Both of these problems, high costs and small expertise pools, are affected by total market size; the larger the market, the more R&D capital and skilled labor flow into the sector. Fortunately, the list of applications for underground space has been expanding steadily during this century, beginning with utilities and transport to sidestepping the zero-sum games that surface structures must fight with the forces of preservation and conservation to city parking.

Tunnel Boring Machines

One consequence of this growth has been steady technical progress. The first of the two families of technologies employed in this work, drill and blast, was invented in the 14th century when Marco Polo brought black gunpowder back from China. The core procedure, which stayed basically unchanged for 600 years, was to drill holes in the working face, pack them full of explosives, run around the corner, touch off the charge, run back to the face (dealing with the fumes released by the explosion as best you could), try to get the roof supports shoved into place before the ceiling collapsed and then shovel out the fragments. It was a terrible job in every respect, not least because the system was impossible to scale. Only two or three people had room to work on a tunnel face at any one time, and conditions in chambers or caverns were not much better. Production was measured in a few linear feet a day.

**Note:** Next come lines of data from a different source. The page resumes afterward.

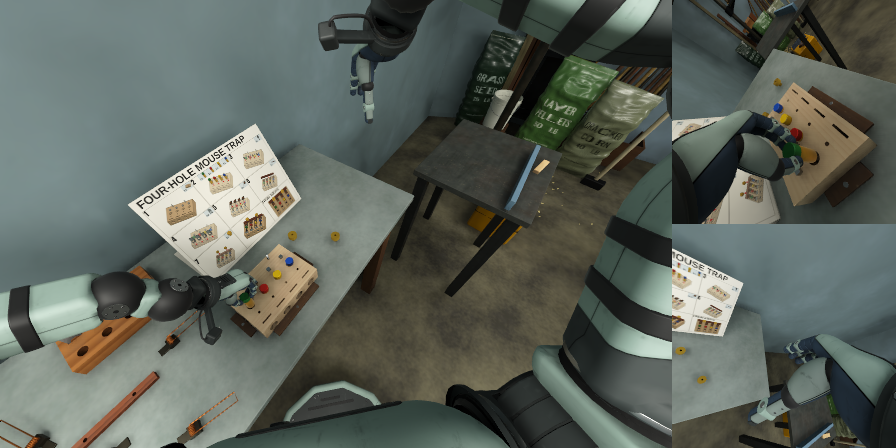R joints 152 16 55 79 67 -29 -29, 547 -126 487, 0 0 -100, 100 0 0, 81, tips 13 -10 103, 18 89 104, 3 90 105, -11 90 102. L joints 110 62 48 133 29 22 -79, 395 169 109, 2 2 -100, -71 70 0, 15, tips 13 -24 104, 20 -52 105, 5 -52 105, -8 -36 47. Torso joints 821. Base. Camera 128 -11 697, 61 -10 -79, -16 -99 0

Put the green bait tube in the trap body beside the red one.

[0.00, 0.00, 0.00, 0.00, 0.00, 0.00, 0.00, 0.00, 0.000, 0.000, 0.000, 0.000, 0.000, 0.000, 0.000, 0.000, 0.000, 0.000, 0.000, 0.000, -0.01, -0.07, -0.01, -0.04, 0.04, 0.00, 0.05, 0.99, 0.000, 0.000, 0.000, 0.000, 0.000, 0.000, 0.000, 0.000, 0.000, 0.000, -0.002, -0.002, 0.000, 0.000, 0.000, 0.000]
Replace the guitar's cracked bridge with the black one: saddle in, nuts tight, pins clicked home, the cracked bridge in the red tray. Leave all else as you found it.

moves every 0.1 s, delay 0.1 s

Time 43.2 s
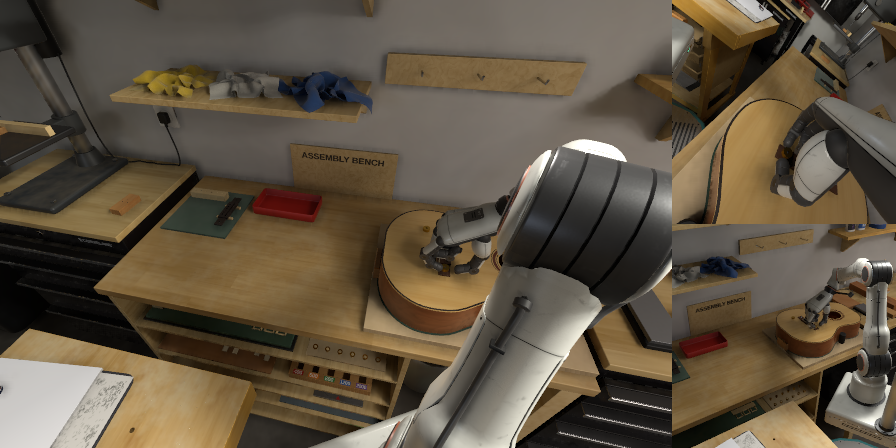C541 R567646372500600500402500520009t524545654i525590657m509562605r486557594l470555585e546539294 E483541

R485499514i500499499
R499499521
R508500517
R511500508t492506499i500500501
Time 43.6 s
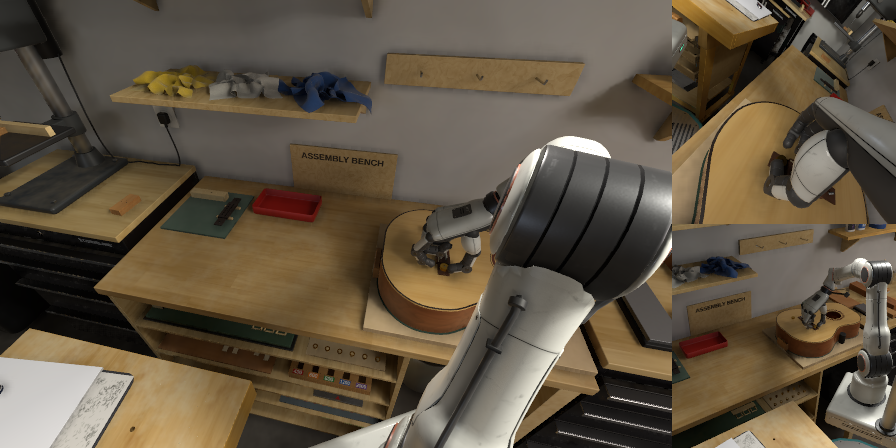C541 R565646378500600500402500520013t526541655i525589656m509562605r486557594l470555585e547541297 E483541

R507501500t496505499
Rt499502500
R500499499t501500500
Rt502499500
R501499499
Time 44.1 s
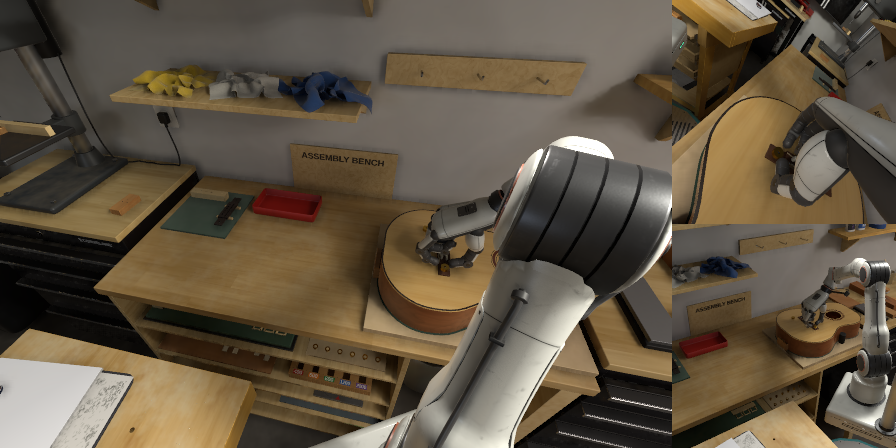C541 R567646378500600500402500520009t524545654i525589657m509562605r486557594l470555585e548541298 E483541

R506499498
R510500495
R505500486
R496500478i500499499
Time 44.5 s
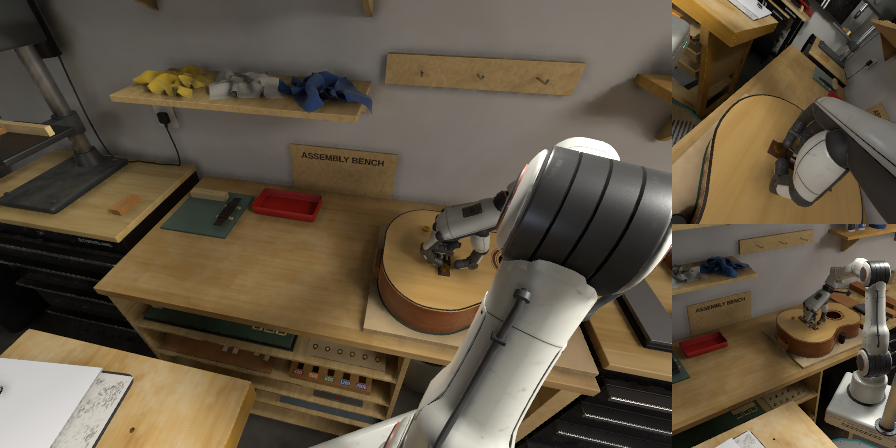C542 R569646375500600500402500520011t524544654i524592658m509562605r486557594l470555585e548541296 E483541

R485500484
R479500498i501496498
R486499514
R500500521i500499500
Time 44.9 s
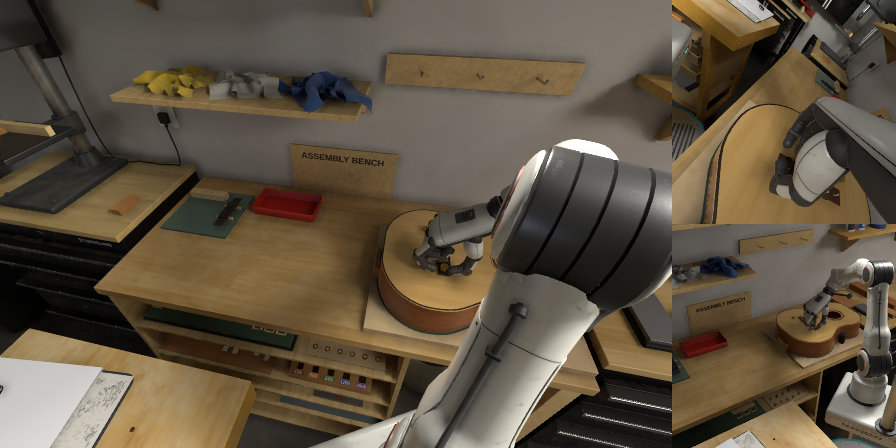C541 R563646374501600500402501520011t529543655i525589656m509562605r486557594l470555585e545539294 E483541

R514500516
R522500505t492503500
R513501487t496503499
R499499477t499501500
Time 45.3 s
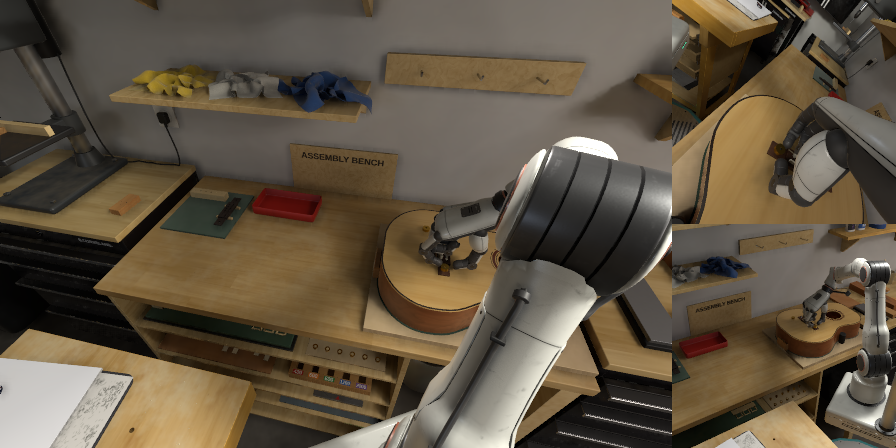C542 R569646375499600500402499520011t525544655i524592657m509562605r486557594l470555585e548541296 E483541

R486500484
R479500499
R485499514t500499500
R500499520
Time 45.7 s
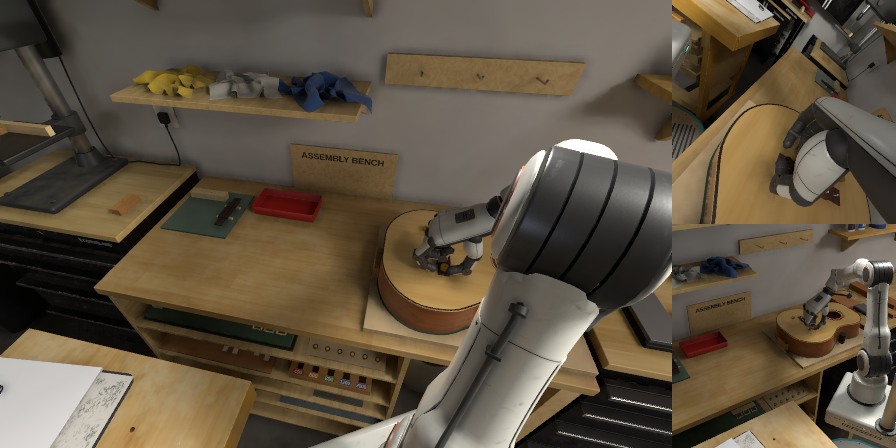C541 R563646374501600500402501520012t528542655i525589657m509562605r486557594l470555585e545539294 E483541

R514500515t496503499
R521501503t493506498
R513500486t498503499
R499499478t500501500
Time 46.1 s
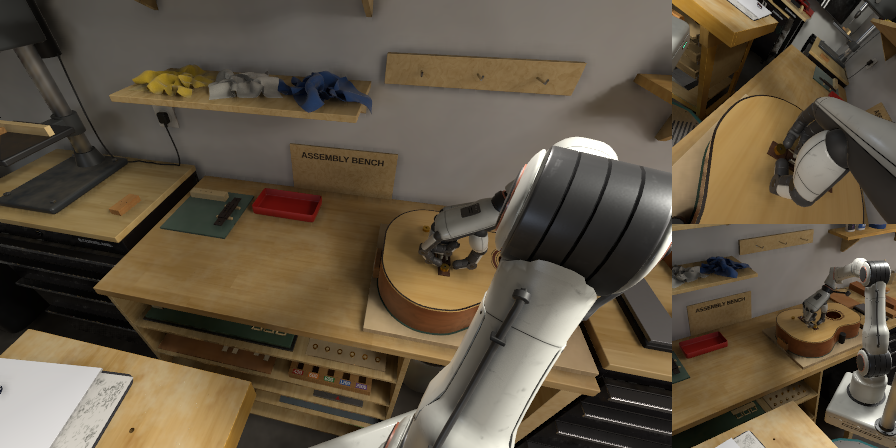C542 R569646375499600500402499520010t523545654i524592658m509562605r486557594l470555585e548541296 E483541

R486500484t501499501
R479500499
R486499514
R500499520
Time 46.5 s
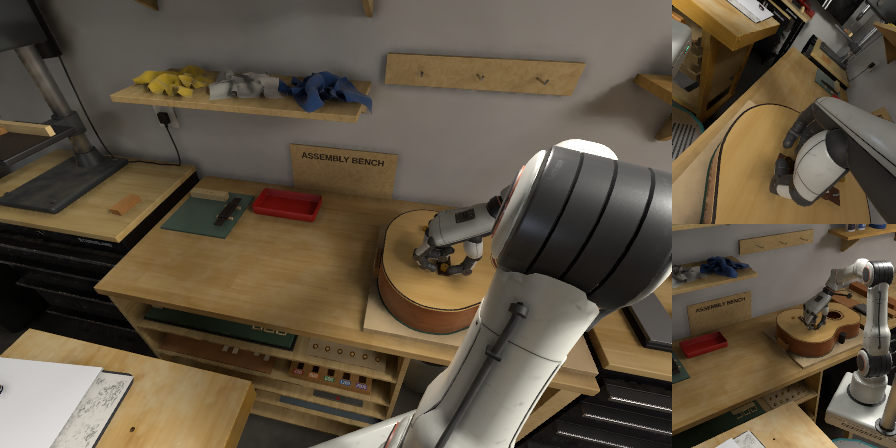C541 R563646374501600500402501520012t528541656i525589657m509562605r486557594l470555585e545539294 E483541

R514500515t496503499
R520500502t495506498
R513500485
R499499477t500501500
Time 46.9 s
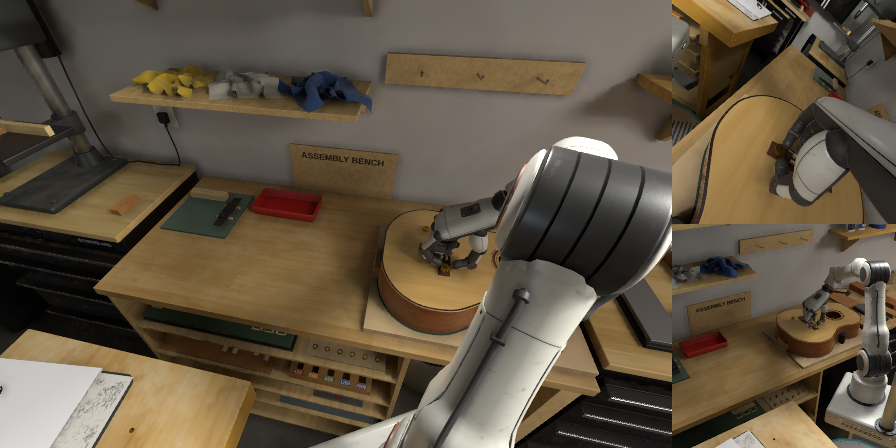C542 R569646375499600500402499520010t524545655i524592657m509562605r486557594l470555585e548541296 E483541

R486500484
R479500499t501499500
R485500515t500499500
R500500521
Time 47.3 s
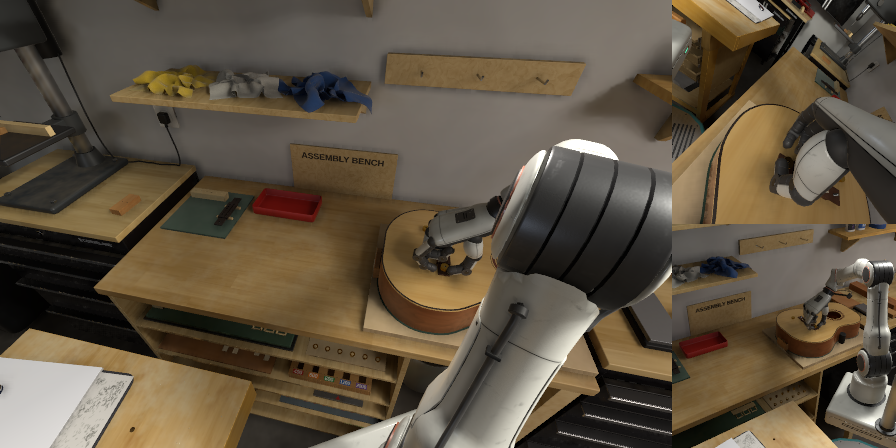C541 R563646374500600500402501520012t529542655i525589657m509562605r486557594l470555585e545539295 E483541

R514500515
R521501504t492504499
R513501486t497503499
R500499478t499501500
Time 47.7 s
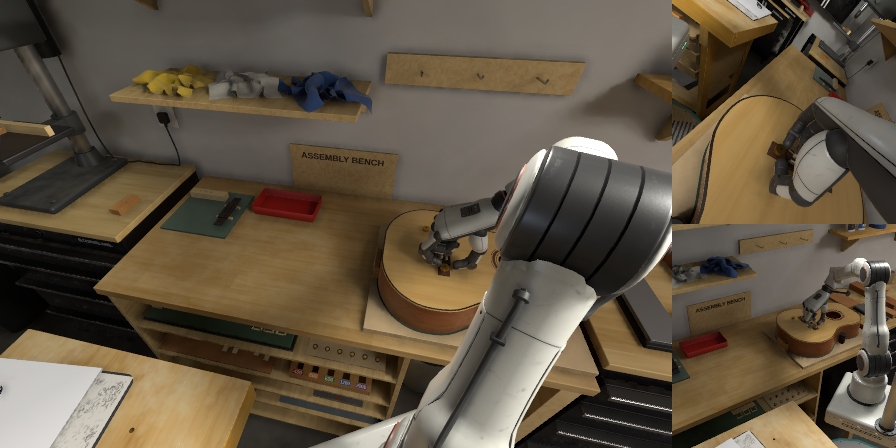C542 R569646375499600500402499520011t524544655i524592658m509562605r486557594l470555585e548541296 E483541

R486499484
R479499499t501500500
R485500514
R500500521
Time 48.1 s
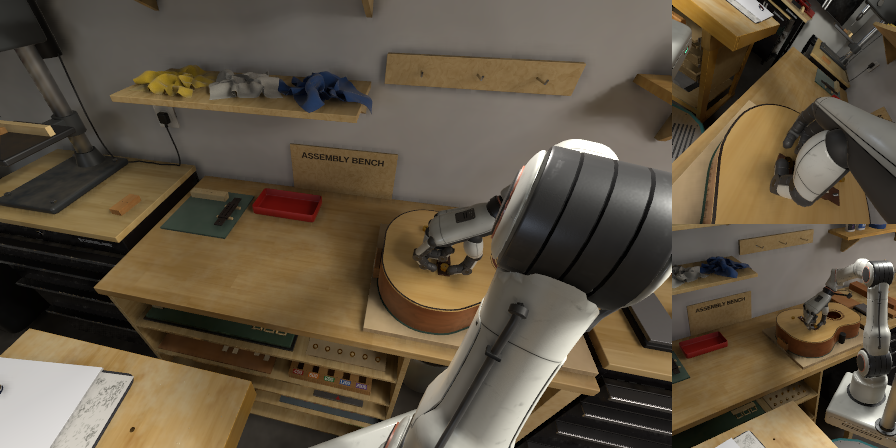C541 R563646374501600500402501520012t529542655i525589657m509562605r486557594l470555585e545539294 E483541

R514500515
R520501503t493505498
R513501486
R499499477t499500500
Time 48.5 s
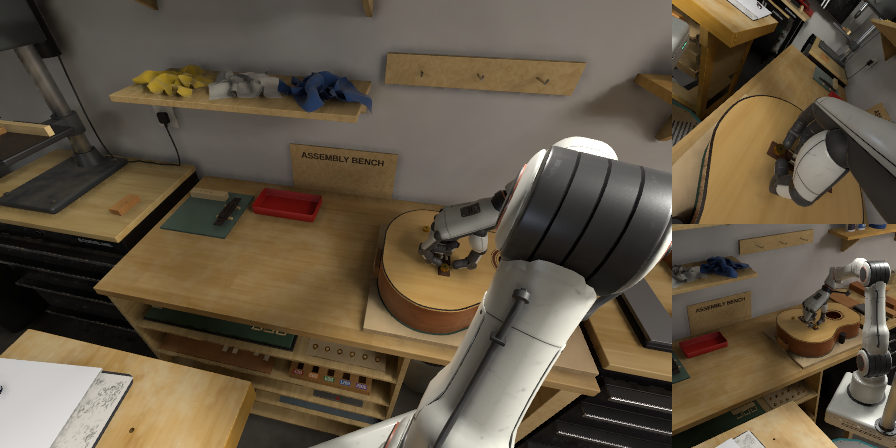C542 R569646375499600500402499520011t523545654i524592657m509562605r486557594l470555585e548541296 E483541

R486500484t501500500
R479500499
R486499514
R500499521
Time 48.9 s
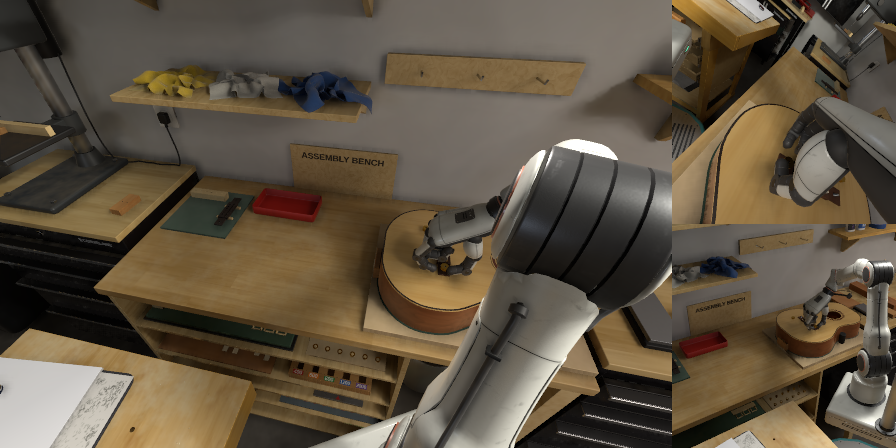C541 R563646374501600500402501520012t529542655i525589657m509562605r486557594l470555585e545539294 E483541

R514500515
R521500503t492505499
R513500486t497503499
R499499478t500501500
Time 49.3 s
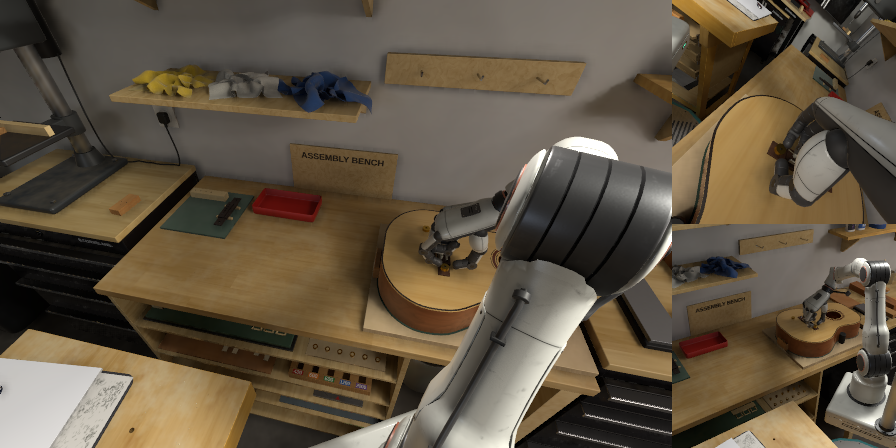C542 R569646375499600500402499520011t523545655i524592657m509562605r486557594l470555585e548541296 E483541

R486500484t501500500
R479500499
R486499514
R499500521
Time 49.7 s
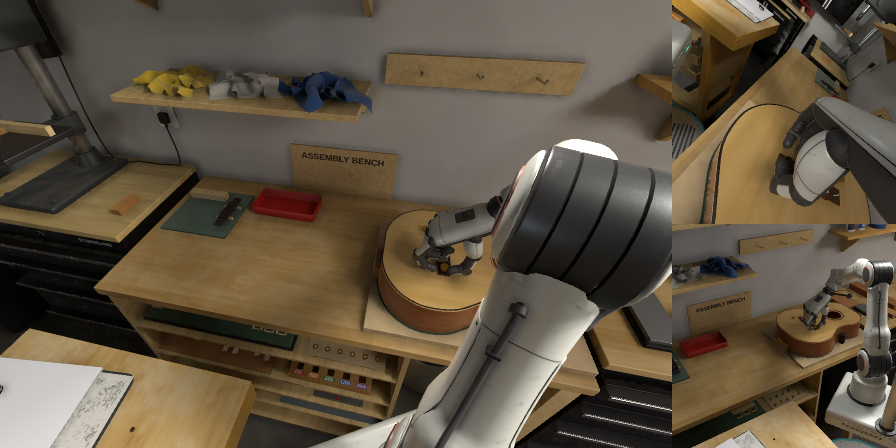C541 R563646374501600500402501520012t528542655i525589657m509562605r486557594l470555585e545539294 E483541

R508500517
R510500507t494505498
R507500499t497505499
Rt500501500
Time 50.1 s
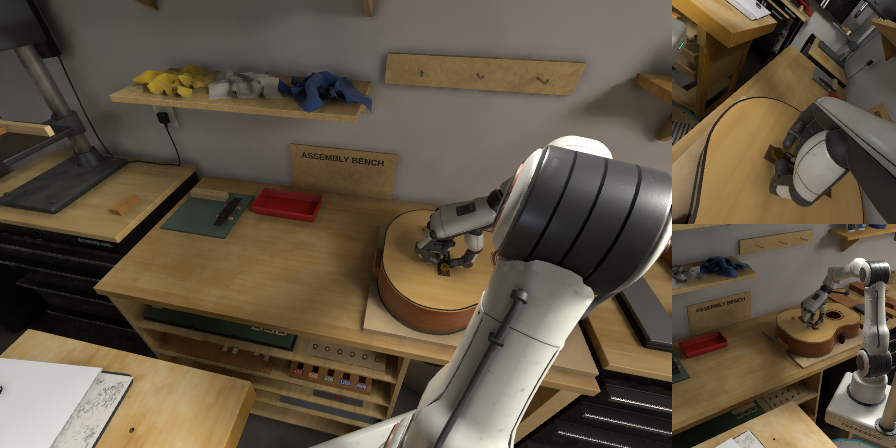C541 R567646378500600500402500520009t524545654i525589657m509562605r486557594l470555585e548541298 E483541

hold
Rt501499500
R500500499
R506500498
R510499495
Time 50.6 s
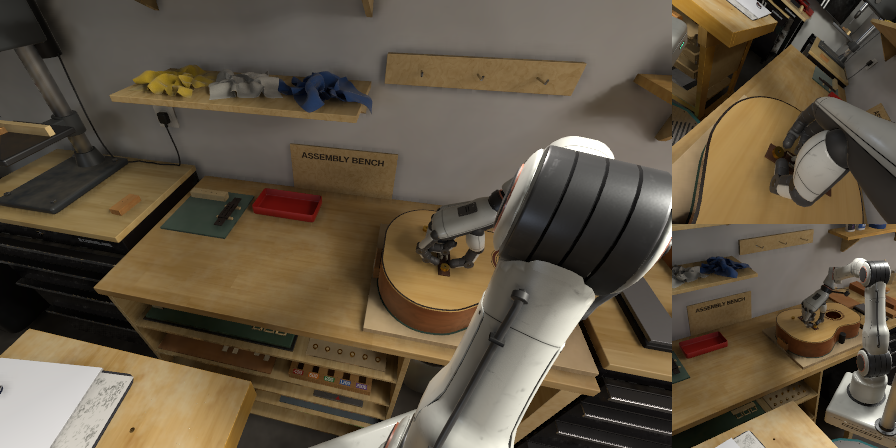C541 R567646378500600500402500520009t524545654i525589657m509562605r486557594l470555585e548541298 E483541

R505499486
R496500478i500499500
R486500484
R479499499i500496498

In the 1950s an engineer named James Robbins hit on the idea of building a machine that would push cutter wheels or discs into the rock face and then rotate them in circles, like an immense glass cutter. Done with enough force, each of these rotations would shatter an inch or so of rock off the face. Improvements came slowly, but by the '90s tunnel boring machines, or TBMs, were handling the three key phases of the cycle: breaking the rock, picking up the pieces and dropping them on a disposal conveyor, and fabricating and installing a lining. A contemporary machine can excavate and line a tube with a diameter in the dozens of feet at an average rate of a hundred feet a day. (Actual rates vary widely.) The very largest TBMs have diameters approaching 50 feet, which is about what you need for a stack of two four-lane highways, one going in each direction.